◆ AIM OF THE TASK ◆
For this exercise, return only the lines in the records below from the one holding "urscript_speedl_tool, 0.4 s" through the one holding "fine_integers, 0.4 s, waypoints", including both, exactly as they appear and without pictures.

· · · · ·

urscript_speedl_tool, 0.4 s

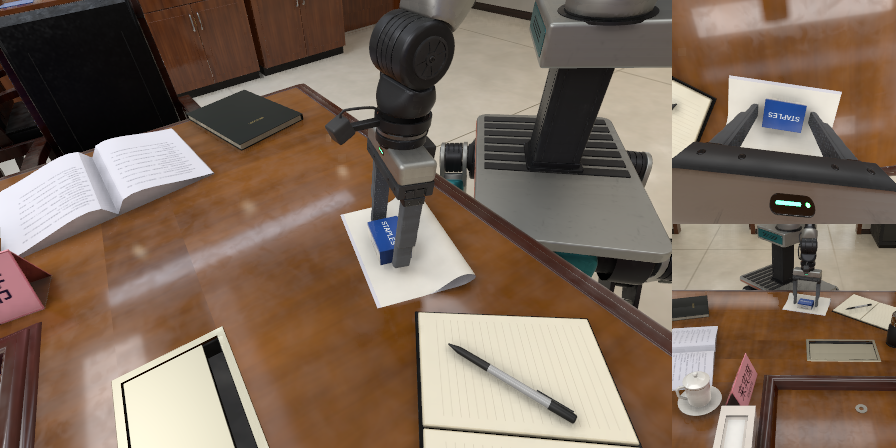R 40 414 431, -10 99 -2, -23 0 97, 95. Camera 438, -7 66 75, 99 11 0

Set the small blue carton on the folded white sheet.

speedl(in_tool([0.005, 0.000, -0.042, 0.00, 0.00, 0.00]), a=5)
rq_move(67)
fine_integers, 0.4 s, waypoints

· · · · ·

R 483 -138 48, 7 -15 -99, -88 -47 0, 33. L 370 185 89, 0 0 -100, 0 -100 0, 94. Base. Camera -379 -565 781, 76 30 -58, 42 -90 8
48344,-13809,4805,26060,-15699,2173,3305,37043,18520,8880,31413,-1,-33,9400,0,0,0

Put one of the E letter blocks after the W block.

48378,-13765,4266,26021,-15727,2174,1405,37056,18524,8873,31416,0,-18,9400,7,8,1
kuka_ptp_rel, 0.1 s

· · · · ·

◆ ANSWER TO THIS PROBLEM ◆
urscript_speedl_tool, 0.4 s

R 40 414 431, -10 99 -2, -23 0 97, 95. Camera 438, -7 66 75, 99 11 0

Set the small blue carton on the folded white sheet.

speedl(in_tool([0.005, 0.000, -0.042, 0.00, 0.00, 0.00]), a=5)
rq_move(67)
fine_integers, 0.4 s, waypoints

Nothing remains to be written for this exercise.